YAML file for loading a my_namespace::PositiveDouble

1.2

YAML file for loading a my_namespace::Point

x: 2.0
y: -3.0
id: 5

Another YAML file for loading a my_namespace::Point

y: -3.0

YAML file for loading a my_namespace::Size

w: 5.2
h: 1.3

YAML file for loading a my_namespace::SizeVariant

1.2

Another YAML file for loading a my_namespace::SizeVariant

w: 5.2
h: 1.3

YAML file for loading a my_namespace::SizeArray

- w: 5.2
  h: 1.3
- 1.2

YAML file for loading a my_namespace::Geometry

Nothing

Another YAML file for loading a my_namespace::Geometry

Sizes:
- w: 5.2
  h: 1.3
- 1.2

Another YAML file for loading a my_namespace::Geometry

Point:
  y: -3.0

Changelog

0.5.0

Major changes

• Added the schema module to generate a JSON schema for a data model

Minor changes

• Changed top-level doc comments to use the README file to make sure the documentation is up to date

0.4.0

Major changes

• Added helper functions for yaml and json to export to and import from json and yaml strings and files.
• Added helper functions to directly import to or export from termite generated types from/to json or yaml nodes, strings or files.

Minor changes

• Fixed bug in yaml and json when attempting to export an empty termite list or map to a json or yaml node.

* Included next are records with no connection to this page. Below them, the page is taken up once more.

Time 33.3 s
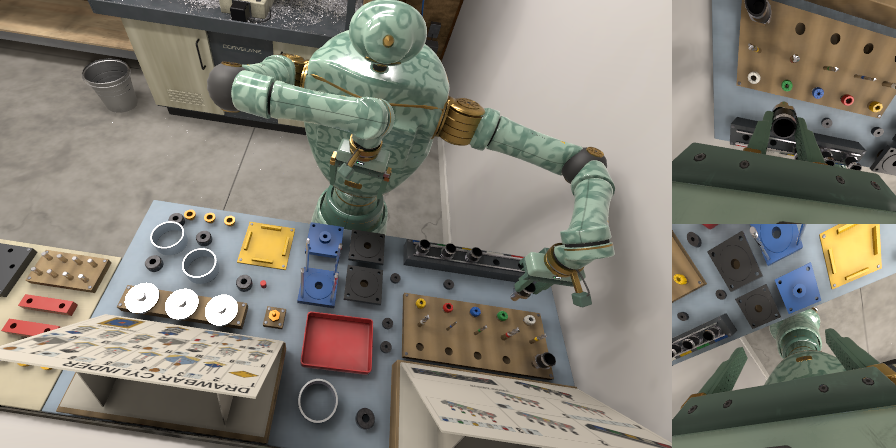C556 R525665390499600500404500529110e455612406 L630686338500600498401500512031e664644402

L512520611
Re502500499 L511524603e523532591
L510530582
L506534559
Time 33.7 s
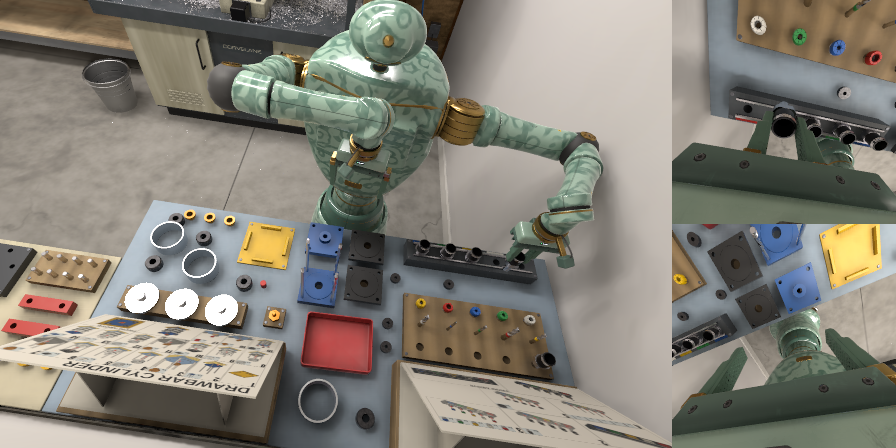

It would export them as null/empty node not as an empty list/map.
• Added method to termite::Result called .unwrap which throws an exception if the result is Err, should only be used when you know the result must be Ok.
• Updated the README file to be much clearer.

0.3.0

Major changes

• Added get_json_interface function to add json support for importing data model data. It works just like the get_yaml_interface function.

Minor changes

0.2.1

Major changes

Minor changes

• Split termite-yaml.hpp into a .h and a .cpp file to avoid compilation errors when using multiple compilation units.

0.2.0

Major changes

• Split the hpp file into a .h and .cpp file to fix linker issues when including in several compilation blocks.
• Removed default values from constructor for Structs and instead added static methods for constructors of all the fields with default values.
• Added a from_value static template method for termite::Node to convert any data model back into a node.

Minor changes

• Slightly changed the code style of the cpp code.
• Fixed bug where default value for a field in a Struct of a type defined in this data model could not comile if namespaces were used.

0.1.1

Minor changes

• Fixed bug where the namespace was not added to data types in the parsing code when those data types were custom types stopping the c++ code from compiling.
• Fixed bug where if a struct field was called x then it could not compile.
• Fixed bug where ConstrainedType fields in structs with default values could not compile.